WASHINGTON -- Just when you thought it was safe to go back into your tabloid newspaper again, the jaws of junk journalism once more come snapping down on the 1992 presidential campaign.
Last winter it was the gossip tabloid the Star that got the ball rolling on allegations of marital infidelity against Gov. Bill Clinton, on the basis of the testimony of a Little Rock sometime nightclub singer and some taped telephone conversations that may or may not have been edited. The ball was kept rolling by ABC News, which high-mindedly declined to report the charges on its evening news the day it broke but then devoted its late-night "Nightline" show to a debate on the propriety of airing the story.
This time it is the New York Post, a bare cut above the gossip tabloid genre, by picking up an obscure reference and footnote in a new book that was going nowhere to allege similar marital infidelity by George Bush when he was vice president. And this time it was a CNN reporter who assured worldwide coverage of the story by asking President Bush directly about it in a televised news conference -- with Israeli Prime Minister Yitzhak Rabin standing by, no less.
Bush understandably erupted when the CNN reporter asked him about the Post story saying an ambassador had told others he had arranged "a sexual tryst" for Bush in Geneva. "I'm not going to take any sleazy questions like that from CNN," he shot back, adding he was "outraged" and would not respond "other than to say it's a lie."
The story peddled in the book, and blown up by the Post, is essentially the same one that has been kicking around the Washington whisper mill for years -- that Bush had an affair with a woman who worked for him and now is at the State Department. The new wrinkle is an allegation -- supposedly made by a former U.S. ambassador who most inconveniently is now dead -- that on a trip to Geneva in 1984 they "stayed in adjoining bedrooms," and the naming of the woman by a specified source.
The Post blared the allegation all over its front page and inside, with a cover headline "The Bush Affair: Book reveals U.S. envoy set up Swiss hideaway in 84 for Vice Prez & his secretary." The book, however, "revealed" nothing but hearsay of the sort that has been printed before, most notably during the 1988 campaign by another tabloid, the L.A. Weekly. Then, when an aide to Democratic presidential nominee Michael Dukakis publicly called on Bush to "fess up," Dukakis promptly canned her.
The Bush-Quayle campaign's new pit bull, deputy campaign manager Mary Matalin, wasted no time pinning the blame on the Democrats. She called them "a bunch of hypocrites" for complaining about Republican negative campaign tactics while, she charged, peddling this old story to the news media. When rumors about the health of Bush and other key administration figures surfaced a few weeks ago, she blamed that on the Democrats too, but offered no proof other than to say reporters had told her unnamed Democrats were the peddlers.

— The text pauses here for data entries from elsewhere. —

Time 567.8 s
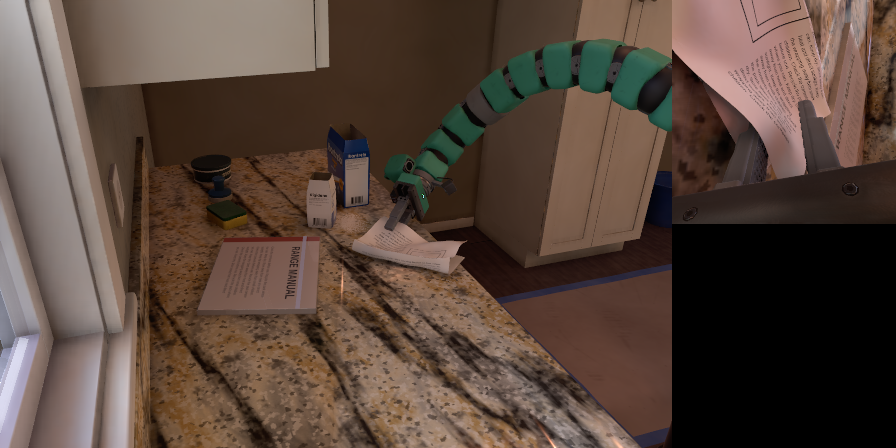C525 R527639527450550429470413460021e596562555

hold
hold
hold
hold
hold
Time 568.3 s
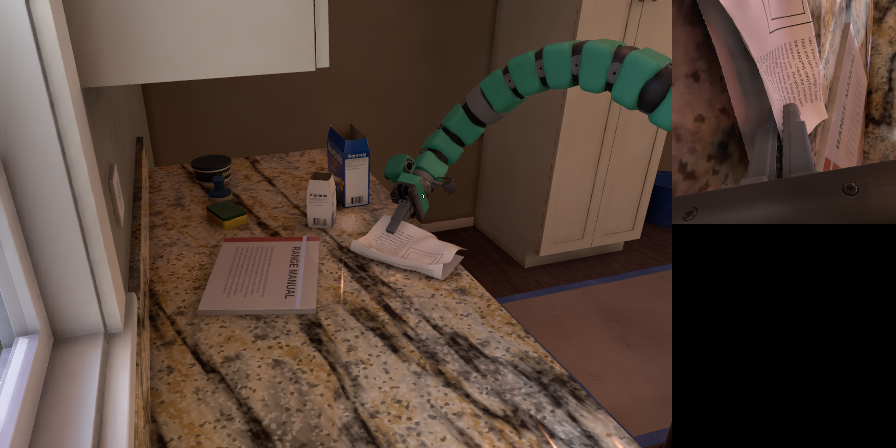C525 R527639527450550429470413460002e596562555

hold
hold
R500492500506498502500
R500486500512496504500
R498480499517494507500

It would not be totally astonishing if some Democrats did try to get this old story with a new twist into print and onto the airwaves. Both parties have played that game for years, and it is an obvious tactic of the Clinton campaign to remind voters of the very negative campaign run by Bush in 1988.
But it's questionable whether Clinton's cause is well served by a renewed focus on questions of marital infidelity no matter who is being accused. And Bush's problem remains the dismal state of the economy under his tenure and his inability to articulate where he wants to take the country in a second term.
The real losers are the American news media, whose credibility with the public already is no higher than a grasshopper's knee. There is nothing wrong with printing or airing a story about marital infidelity on the part of a public official who endlessly preaches "family values" -- as long as the story can be proved to be true. This one does not come close to meeting this test. But once it surfaces in a presidential news conference, it can't be ignored as if it never happened, either, and that's the dilemma the rest of the press faces again in this episode.